Aquel éxtasis contemplativo fue interrumpido momentáneamente por unas personas que, tras pasar por delante de donde me encontraba, se dirigieron a una sala contigua. En aquellos momentos decidí caminar; aunque más tarde - pensé-, y para despejar mis ojos de la neblina del sueño, volvería a buscar aquellas tiernas voces en el aire de la noche. Debido a mi timidez, quise evitar el encuentro con las personas que acababan de ocupar la sala de espera; opté por dirigirme hacia el pasillo de un área opuesta y vacía de personal.
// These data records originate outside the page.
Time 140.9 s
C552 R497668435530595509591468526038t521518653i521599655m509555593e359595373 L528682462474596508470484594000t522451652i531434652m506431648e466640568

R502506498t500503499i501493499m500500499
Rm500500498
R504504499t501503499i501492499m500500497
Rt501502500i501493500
El mencionado pasillo se hallaba en penumbra, pero esto no me detuvo. Continué caminando por él y recorriéndolo en toda su extensión, con la única iluminación que llegaba desde el remanso de las escaleras de acceso a la planta. Uno de los laterales del pasillo estaba ocupado por una hilera de camas hasta el final de su recorrido. Muchas de ellas tenían colchones sin cubrir; otras estaban debidamente preparadas para su uso. Sentí la tremenda e irrefrenable necesidad de tumbarme en una de ellas, pero no lo hice. La quietud encumbrada en la penumbra acalló los suspiros somnolientos que invadían mi zozobra. Aún faltaban algunas horas para el primer rayo de sol, el cual no deseaba ver llegar. Sin saber porqué, quería alargar el momento en que la madrugada alcanza su cima. Me encontraba bien en aquel tiempo de soledad, atrapada en un silencio repleto de voces que me hacían sentir viva. Decía Federico que, “La creación poética es un misterio indescifrable, como el misterio del nacimiento del hombre. Se oyen voces, no se sabe de dónde y es inútil preocuparse de dónde vienen.” Granada estaba repleta de voces que me hablaban, que me acompañaban en la soledad de aquellas horas haciendo florecer poéticas semillas.

 

Antes de expirar la noche, cómplice de mis paseos, volví a entregar mis ojos al cielo de Granada, a respirar su amorosa brisa, a sentir su maternal abrazo, a susurrar incipientes versos, apenas inspirados por el momento, antes de volver a recorrer aquel solitario pasillo y sucumbir ante una de las camas que me invitaban a sentarme; más tarde a tumbarme furtivamente. Allí, por unos minutos, el sopor de un sueño maltrecho hizo desaparecer la magia del momento acallando aquellas voces, y apoderándose de mí voluntad irremediablemente...

 

Publicado en el Semanario Granada Costa el 6 de octubre de 2003.